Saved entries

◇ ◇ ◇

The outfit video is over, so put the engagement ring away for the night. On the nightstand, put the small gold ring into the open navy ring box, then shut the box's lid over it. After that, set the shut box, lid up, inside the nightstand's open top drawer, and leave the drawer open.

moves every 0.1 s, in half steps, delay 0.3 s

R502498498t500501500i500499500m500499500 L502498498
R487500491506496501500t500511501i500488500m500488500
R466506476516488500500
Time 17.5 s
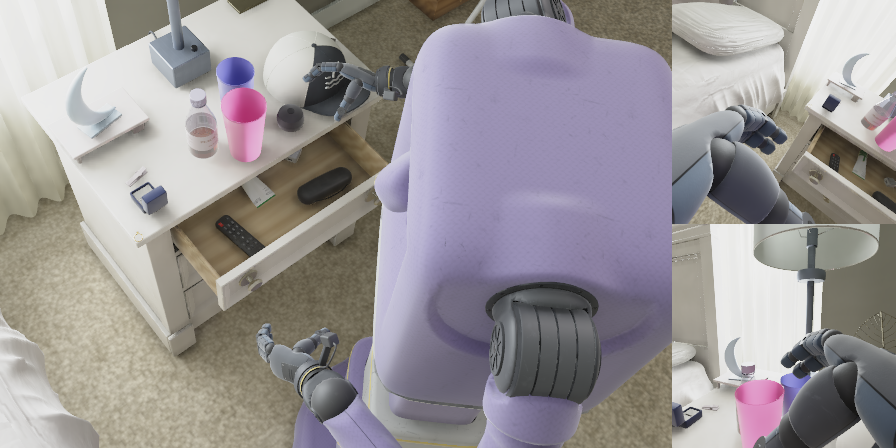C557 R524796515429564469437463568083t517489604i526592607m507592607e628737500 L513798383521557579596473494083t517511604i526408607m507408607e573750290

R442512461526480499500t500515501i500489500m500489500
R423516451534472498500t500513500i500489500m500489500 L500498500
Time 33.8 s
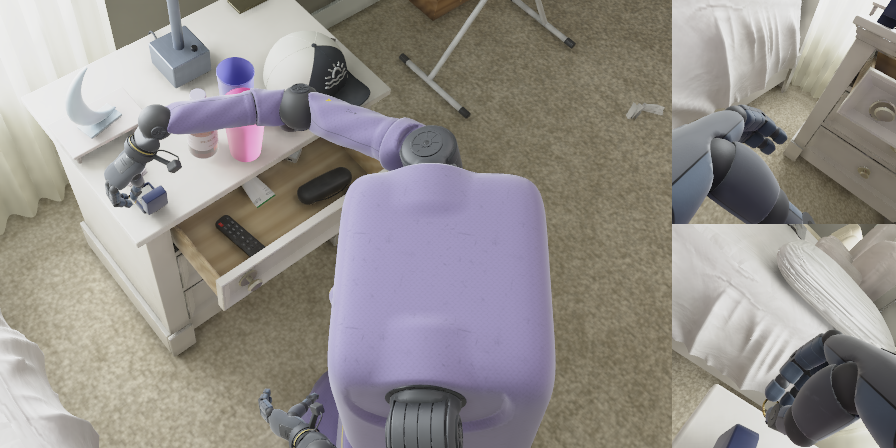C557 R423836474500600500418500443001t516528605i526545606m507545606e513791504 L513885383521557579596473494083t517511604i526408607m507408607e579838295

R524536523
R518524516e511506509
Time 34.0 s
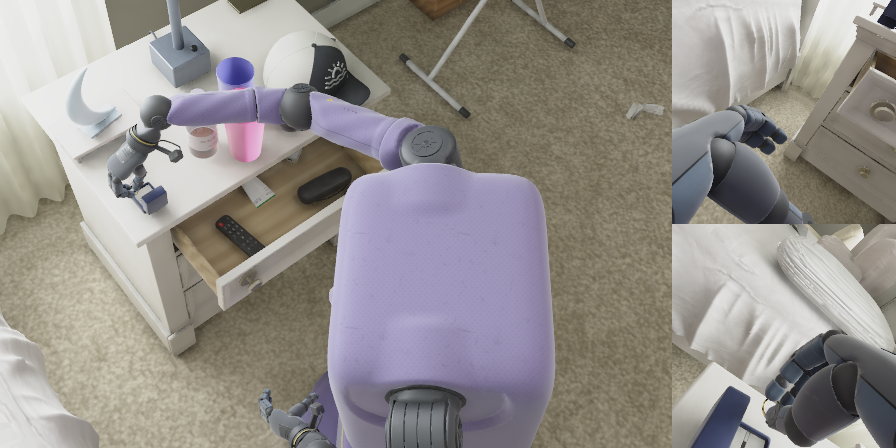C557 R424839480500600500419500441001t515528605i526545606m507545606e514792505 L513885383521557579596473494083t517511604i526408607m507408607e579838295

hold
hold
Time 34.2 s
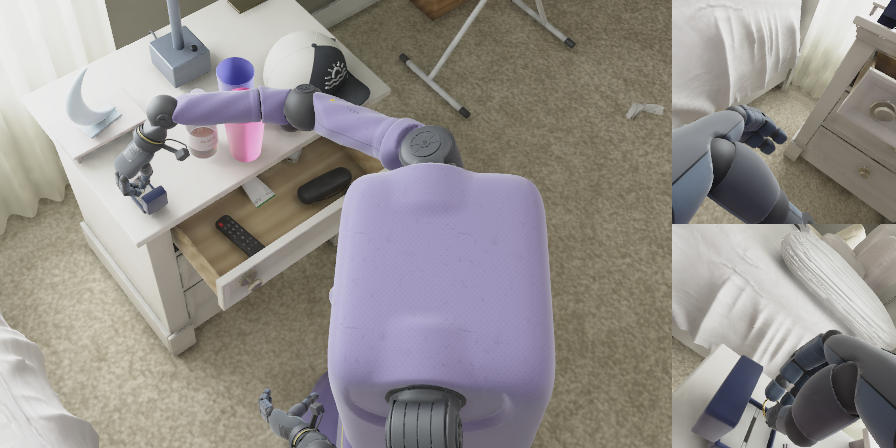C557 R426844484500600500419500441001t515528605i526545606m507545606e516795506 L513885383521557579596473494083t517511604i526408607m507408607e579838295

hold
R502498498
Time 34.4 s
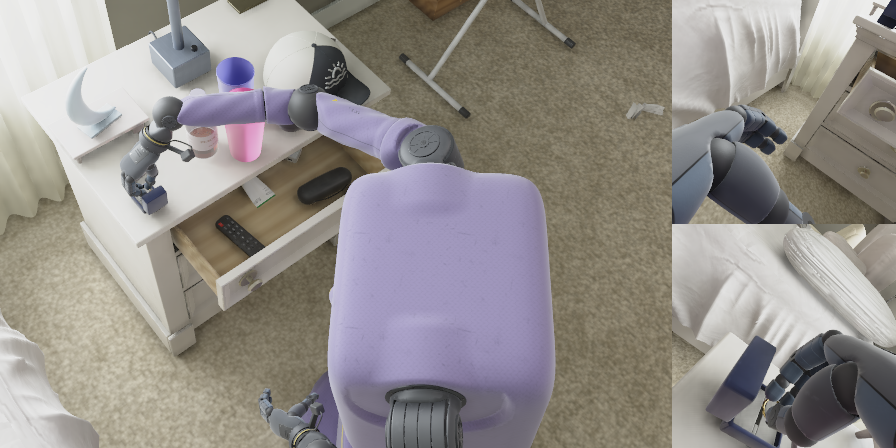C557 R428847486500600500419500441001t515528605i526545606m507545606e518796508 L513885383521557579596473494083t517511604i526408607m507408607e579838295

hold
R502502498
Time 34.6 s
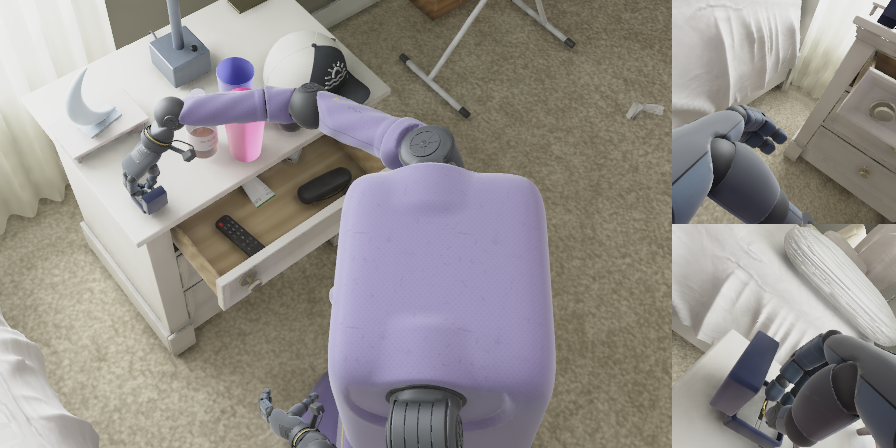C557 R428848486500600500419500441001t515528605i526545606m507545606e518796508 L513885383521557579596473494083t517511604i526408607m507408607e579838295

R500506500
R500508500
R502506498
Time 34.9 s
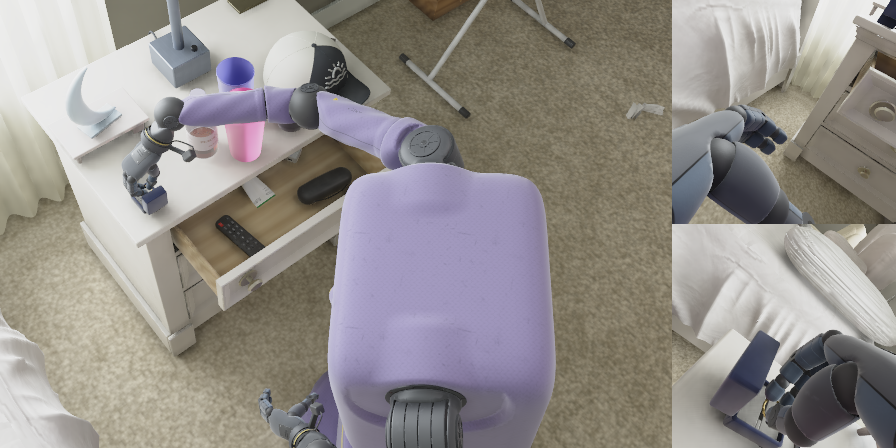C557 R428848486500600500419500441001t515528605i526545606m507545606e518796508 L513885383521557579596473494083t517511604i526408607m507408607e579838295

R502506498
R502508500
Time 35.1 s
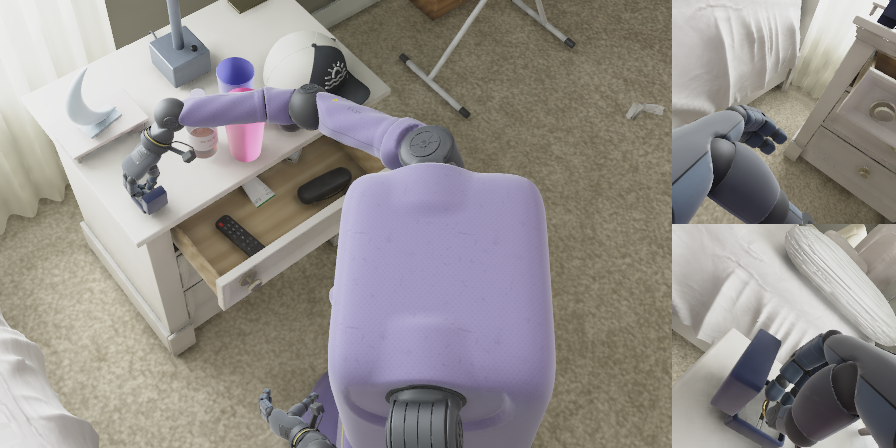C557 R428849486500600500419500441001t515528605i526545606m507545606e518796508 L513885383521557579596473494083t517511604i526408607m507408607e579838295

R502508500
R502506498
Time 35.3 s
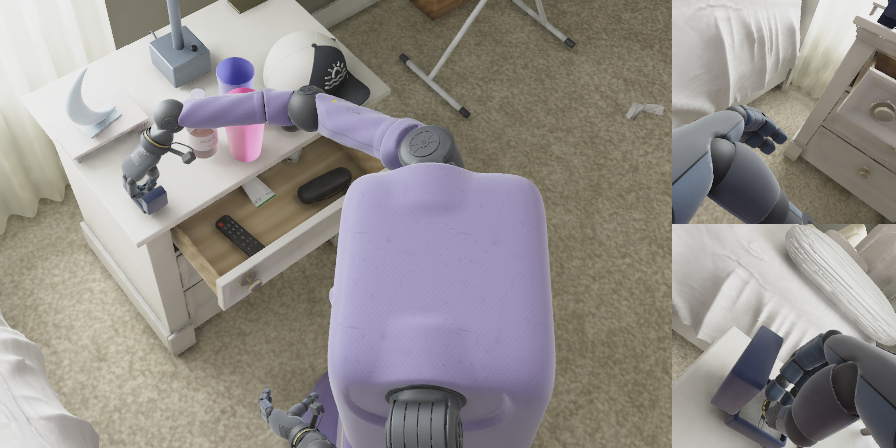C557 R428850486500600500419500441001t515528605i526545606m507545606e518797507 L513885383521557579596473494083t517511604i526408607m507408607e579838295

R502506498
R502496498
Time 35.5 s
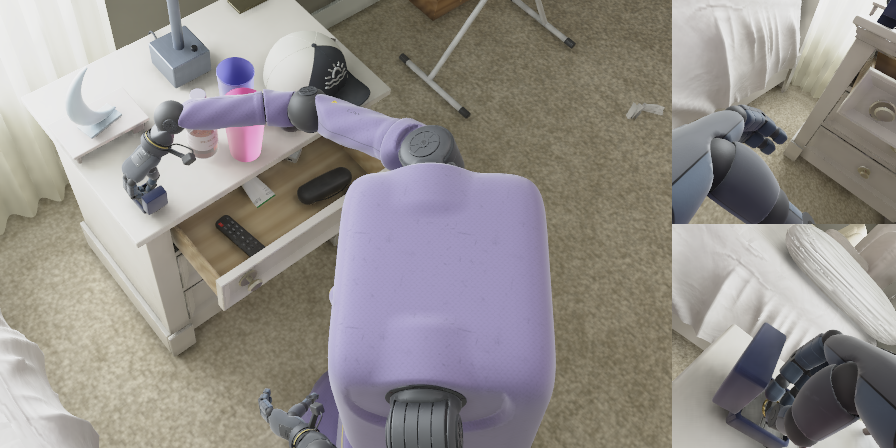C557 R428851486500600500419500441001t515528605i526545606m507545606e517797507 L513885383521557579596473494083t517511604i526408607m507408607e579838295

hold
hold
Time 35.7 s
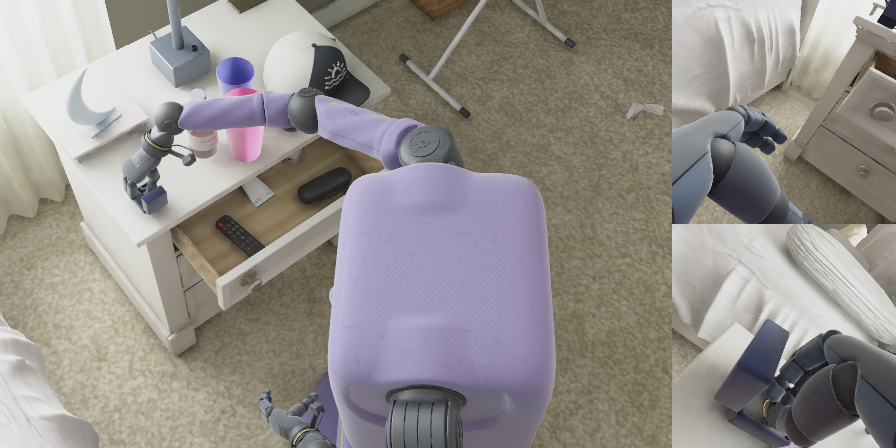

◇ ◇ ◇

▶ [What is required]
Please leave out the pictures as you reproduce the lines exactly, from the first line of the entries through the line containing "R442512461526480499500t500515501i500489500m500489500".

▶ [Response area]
The outfit video is over, so put the engagement ring away for the night. On the nightstand, put the small gold ring into the open navy ring box, then shut the box's lid over it. After that, set the shut box, lid up, inside the nightstand's open top drawer, and leave the drawer open.

moves every 0.1 s, in half steps, delay 0.3 s

R502498498t500501500i500499500m500499500 L502498498
R487500491506496501500t500511501i500488500m500488500
R466506476516488500500
Time 17.5 s
C557 R524796515429564469437463568083t517489604i526592607m507592607e628737500 L513798383521557579596473494083t517511604i526408607m507408607e573750290

R442512461526480499500t500515501i500489500m500489500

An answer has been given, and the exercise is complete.